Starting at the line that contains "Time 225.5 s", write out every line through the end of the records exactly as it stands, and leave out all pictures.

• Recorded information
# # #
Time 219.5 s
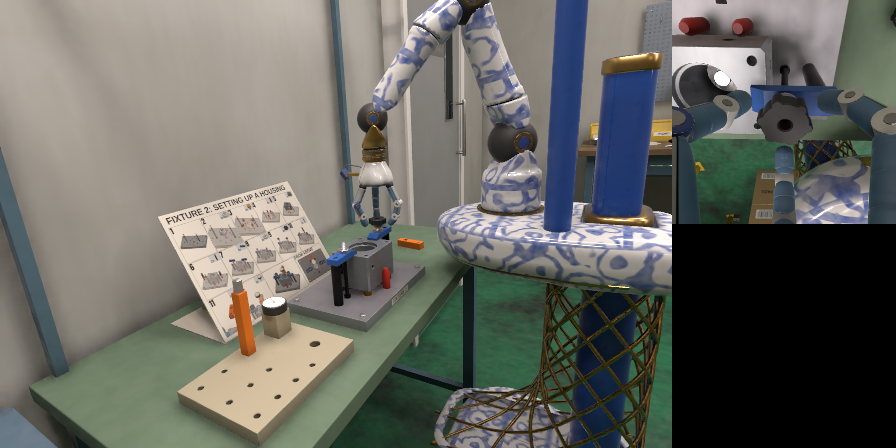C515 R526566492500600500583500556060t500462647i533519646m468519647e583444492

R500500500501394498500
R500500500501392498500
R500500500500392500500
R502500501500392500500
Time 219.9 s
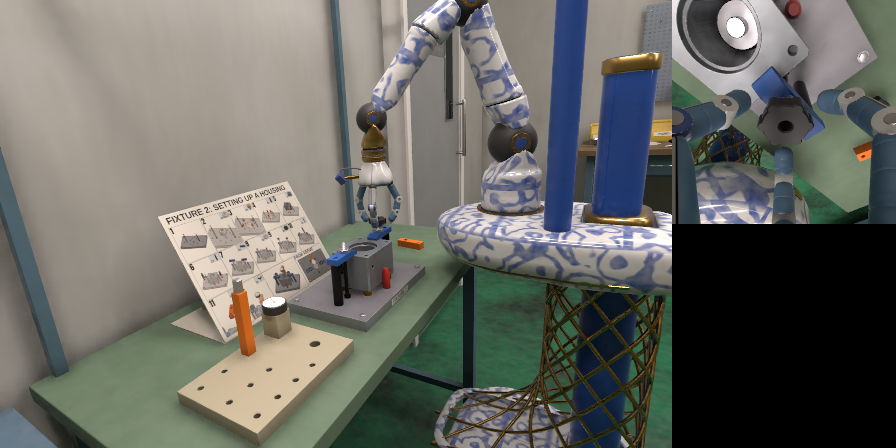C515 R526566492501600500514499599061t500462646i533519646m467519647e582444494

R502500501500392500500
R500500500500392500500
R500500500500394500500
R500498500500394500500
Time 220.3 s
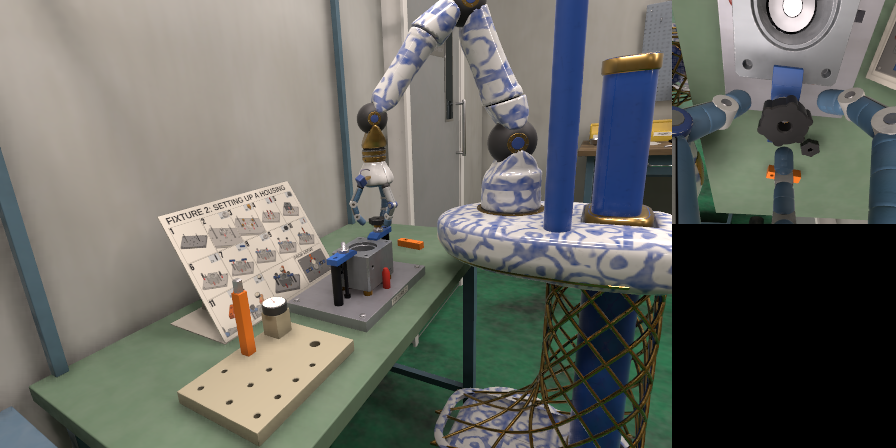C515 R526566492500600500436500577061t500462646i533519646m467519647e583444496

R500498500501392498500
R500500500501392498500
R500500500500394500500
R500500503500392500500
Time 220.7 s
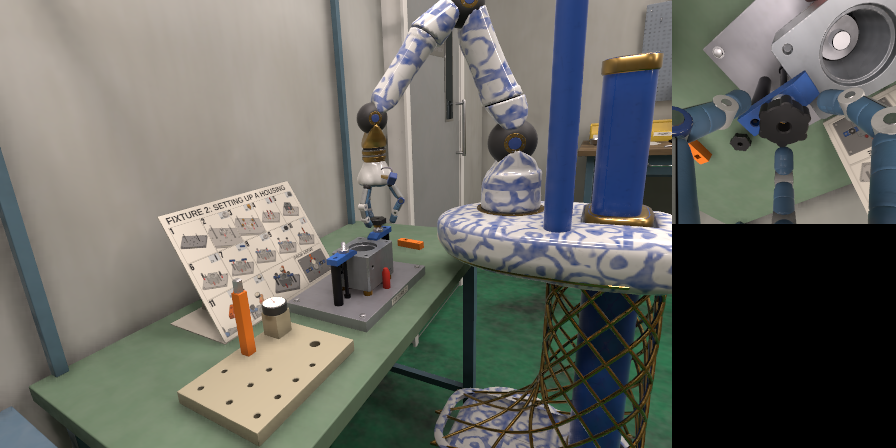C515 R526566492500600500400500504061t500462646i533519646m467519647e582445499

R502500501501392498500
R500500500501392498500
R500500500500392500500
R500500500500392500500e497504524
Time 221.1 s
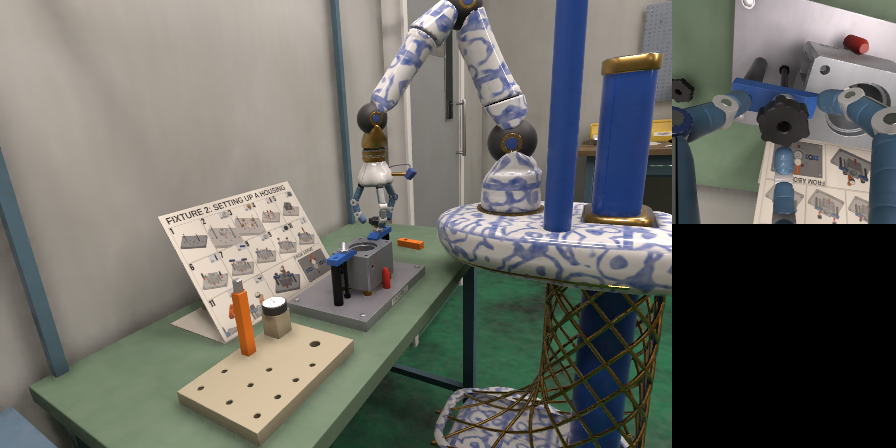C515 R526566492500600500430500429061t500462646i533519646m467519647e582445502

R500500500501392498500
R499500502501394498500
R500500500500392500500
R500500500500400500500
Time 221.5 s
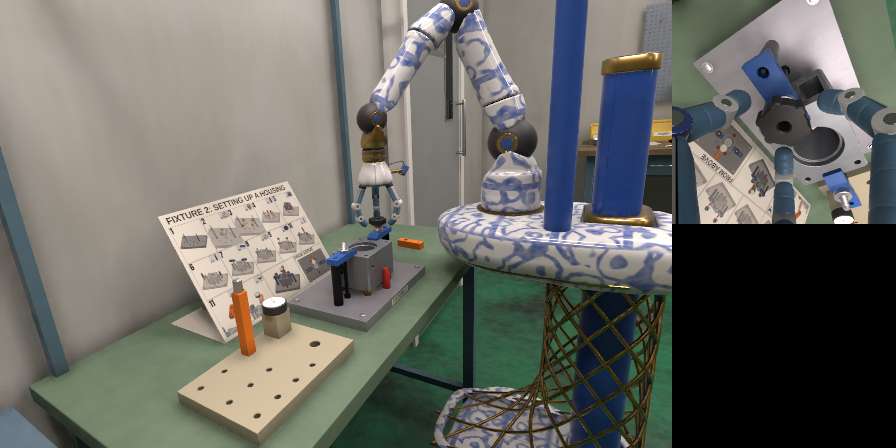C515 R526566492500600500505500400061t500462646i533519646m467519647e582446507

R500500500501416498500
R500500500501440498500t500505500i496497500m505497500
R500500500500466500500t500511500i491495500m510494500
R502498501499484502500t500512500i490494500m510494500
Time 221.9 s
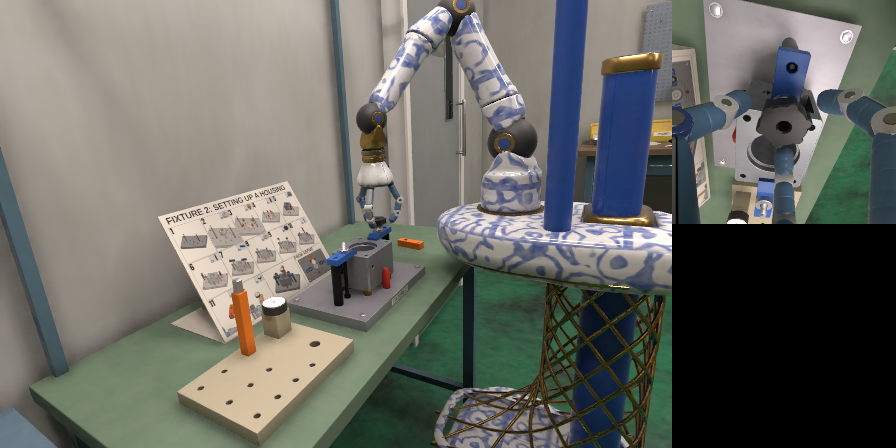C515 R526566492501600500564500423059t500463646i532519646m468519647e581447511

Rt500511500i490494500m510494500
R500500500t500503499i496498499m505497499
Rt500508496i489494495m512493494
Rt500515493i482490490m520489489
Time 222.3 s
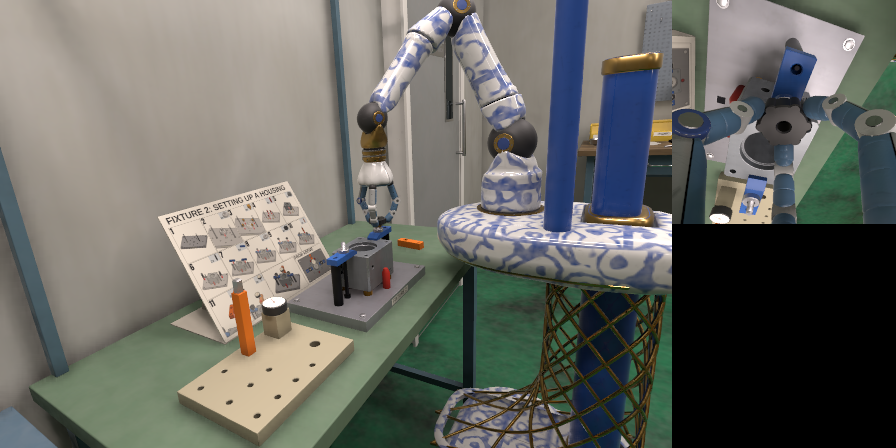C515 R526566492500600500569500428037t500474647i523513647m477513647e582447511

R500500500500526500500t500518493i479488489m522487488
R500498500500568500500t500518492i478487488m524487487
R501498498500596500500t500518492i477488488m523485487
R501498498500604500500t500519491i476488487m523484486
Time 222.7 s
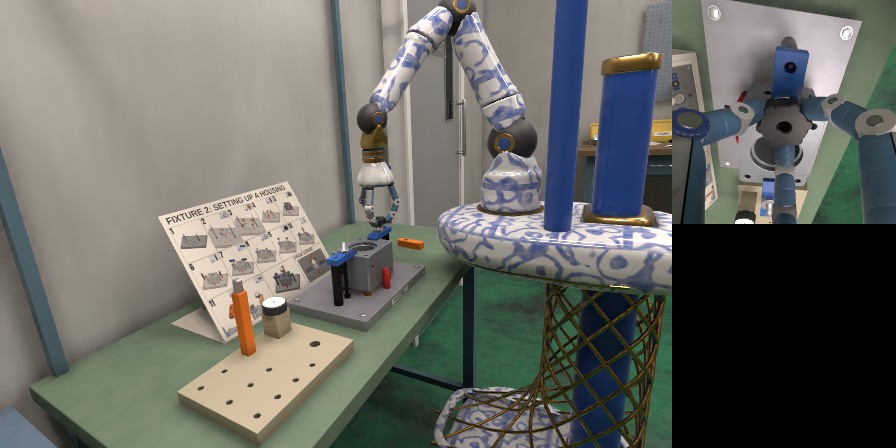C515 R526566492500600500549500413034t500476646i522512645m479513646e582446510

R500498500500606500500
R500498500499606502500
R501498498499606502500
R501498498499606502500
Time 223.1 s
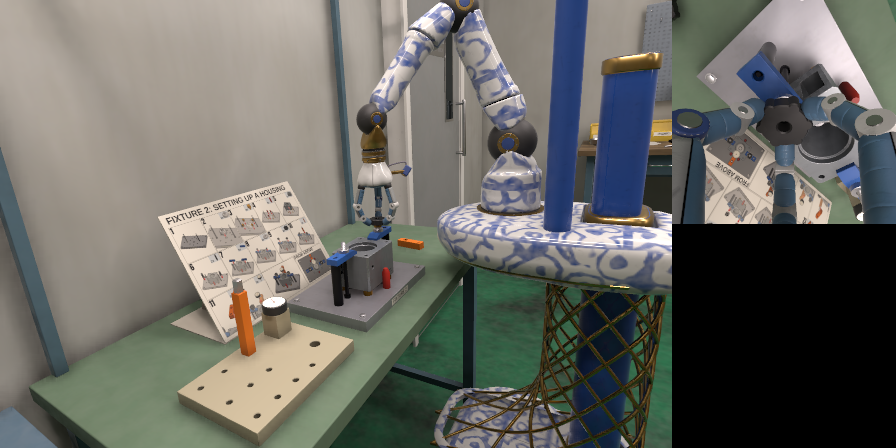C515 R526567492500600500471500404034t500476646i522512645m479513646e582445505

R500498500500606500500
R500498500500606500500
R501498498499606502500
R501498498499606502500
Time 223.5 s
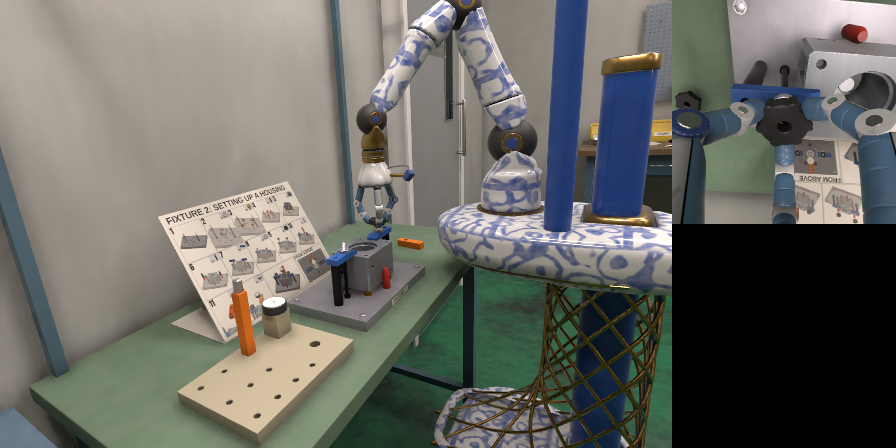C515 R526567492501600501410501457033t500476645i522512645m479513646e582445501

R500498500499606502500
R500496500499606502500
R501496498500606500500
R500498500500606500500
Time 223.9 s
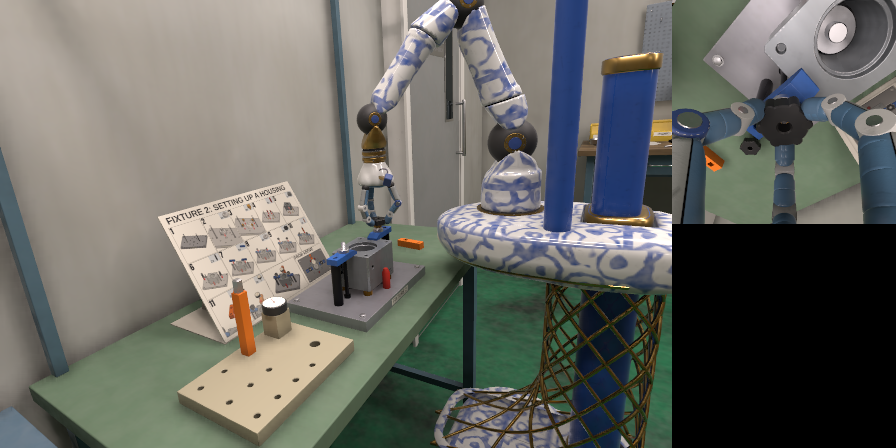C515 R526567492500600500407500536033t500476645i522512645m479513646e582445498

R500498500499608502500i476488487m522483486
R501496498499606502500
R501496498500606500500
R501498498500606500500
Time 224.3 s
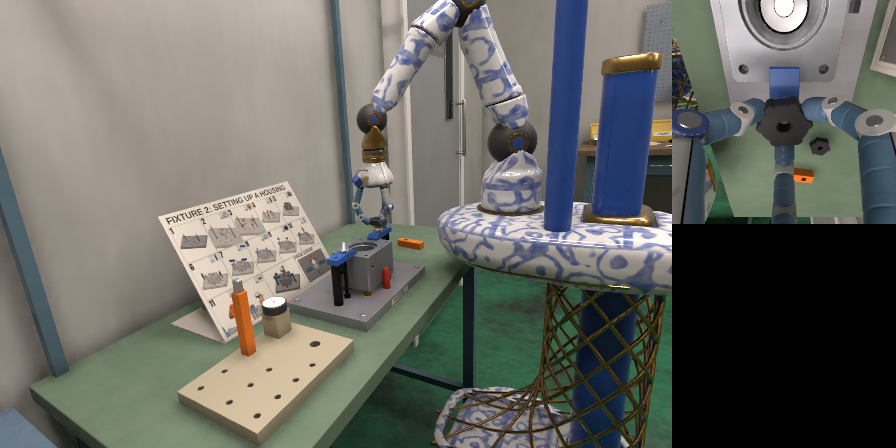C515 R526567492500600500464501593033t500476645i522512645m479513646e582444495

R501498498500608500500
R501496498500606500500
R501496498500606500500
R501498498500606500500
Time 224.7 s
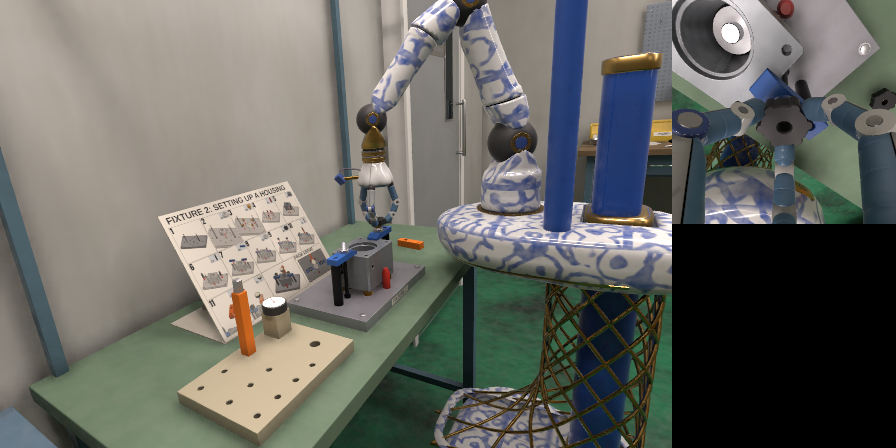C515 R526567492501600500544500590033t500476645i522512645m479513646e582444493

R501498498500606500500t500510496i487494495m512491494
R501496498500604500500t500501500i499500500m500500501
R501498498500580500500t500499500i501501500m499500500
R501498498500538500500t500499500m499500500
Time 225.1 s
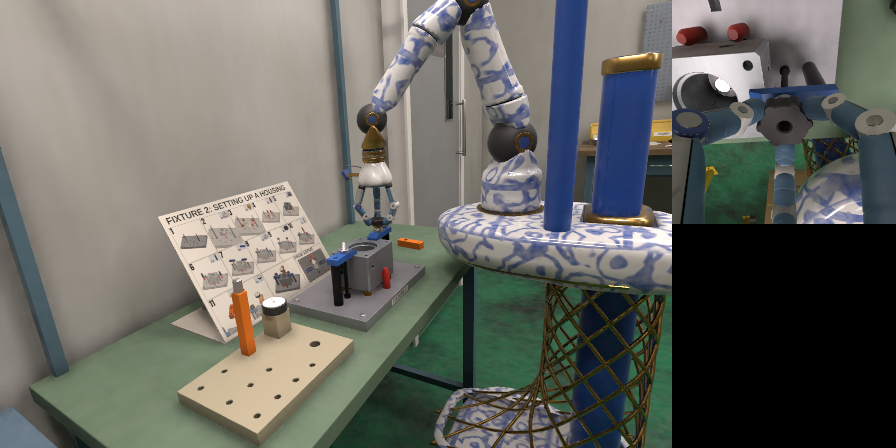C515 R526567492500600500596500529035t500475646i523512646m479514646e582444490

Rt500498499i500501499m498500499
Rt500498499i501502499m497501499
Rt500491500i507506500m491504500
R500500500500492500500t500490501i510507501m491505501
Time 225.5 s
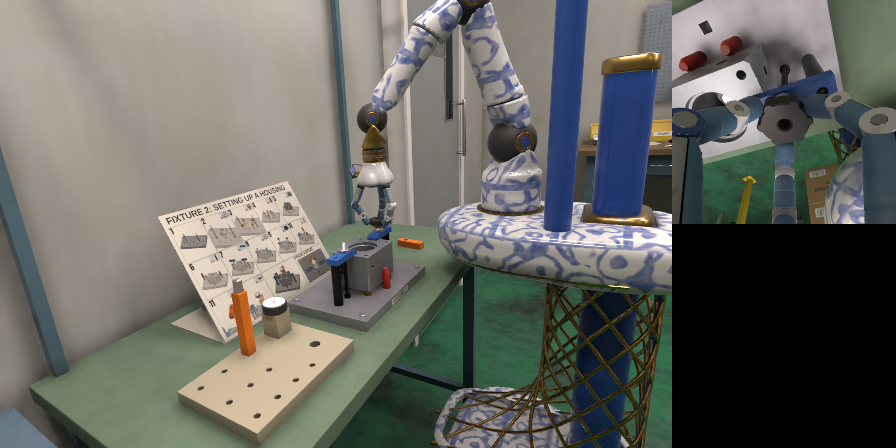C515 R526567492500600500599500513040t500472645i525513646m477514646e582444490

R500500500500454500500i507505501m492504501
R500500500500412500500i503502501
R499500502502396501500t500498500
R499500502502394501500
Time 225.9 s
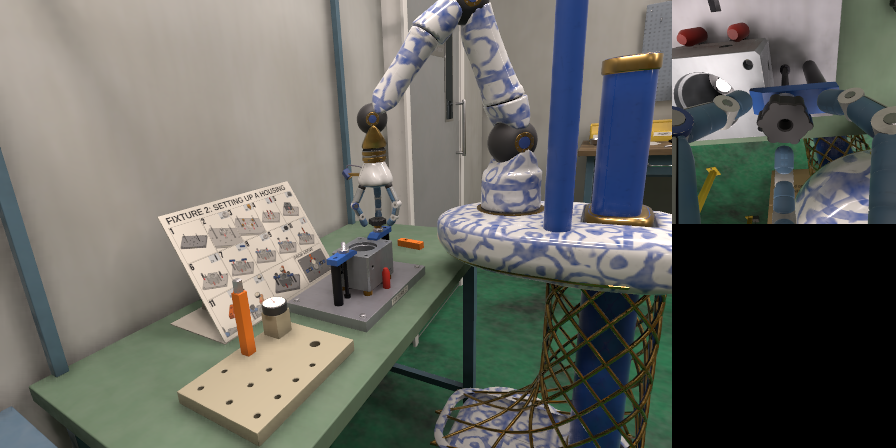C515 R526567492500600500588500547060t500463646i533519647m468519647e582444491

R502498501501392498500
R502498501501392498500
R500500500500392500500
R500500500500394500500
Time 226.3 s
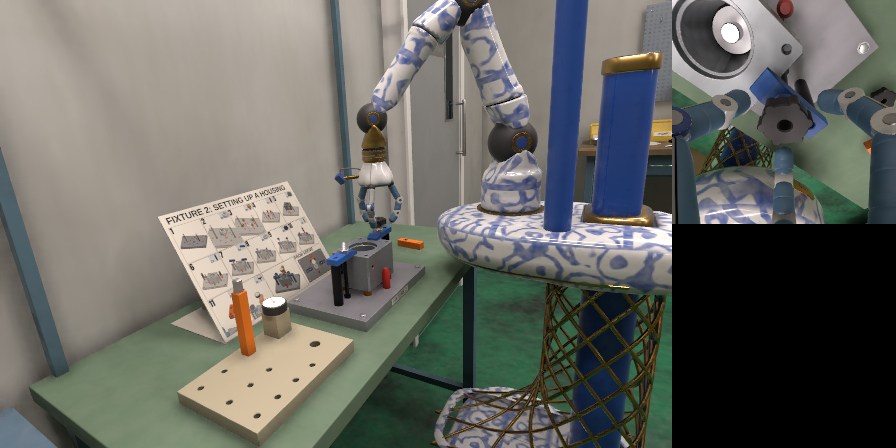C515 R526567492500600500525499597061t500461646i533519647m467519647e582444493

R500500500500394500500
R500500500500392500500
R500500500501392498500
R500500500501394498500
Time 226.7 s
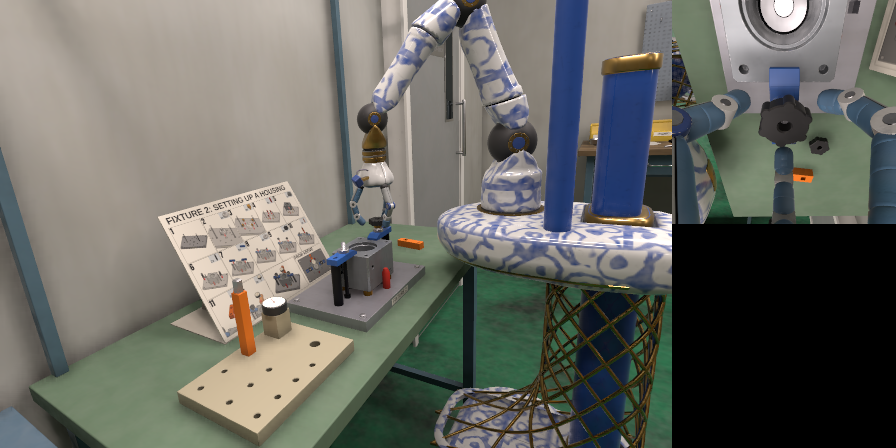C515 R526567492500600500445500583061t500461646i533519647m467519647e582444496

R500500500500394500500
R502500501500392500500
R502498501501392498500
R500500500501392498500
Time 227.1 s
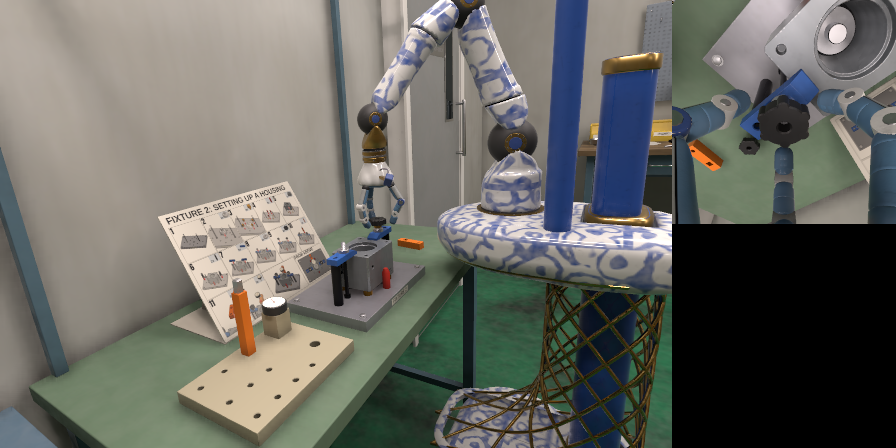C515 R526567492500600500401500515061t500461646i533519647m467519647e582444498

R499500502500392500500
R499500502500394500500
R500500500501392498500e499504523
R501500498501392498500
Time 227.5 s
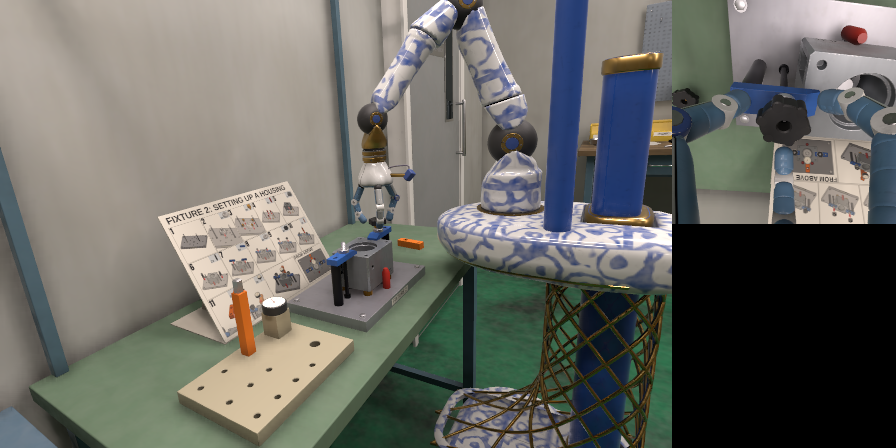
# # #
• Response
Time 225.5 s
C515 R526567492500600500599500513040t500472645i525513646m477514646e582444490

R500500500500454500500i507505501m492504501
R500500500500412500500i503502501
R499500502502396501500t500498500
R499500502502394501500
Time 225.9 s
C515 R526567492500600500588500547060t500463646i533519647m468519647e582444491

R502498501501392498500
R502498501501392498500
R500500500500392500500
R500500500500394500500
Time 226.3 s
C515 R526567492500600500525499597061t500461646i533519647m467519647e582444493

R500500500500394500500
R500500500500392500500
R500500500501392498500
R500500500501394498500
Time 226.7 s
C515 R526567492500600500445500583061t500461646i533519647m467519647e582444496

R500500500500394500500
R502500501500392500500
R502498501501392498500
R500500500501392498500
Time 227.1 s
C515 R526567492500600500401500515061t500461646i533519647m467519647e582444498

R499500502500392500500
R499500502500394500500
R500500500501392498500e499504523
R501500498501392498500
Time 227.5 s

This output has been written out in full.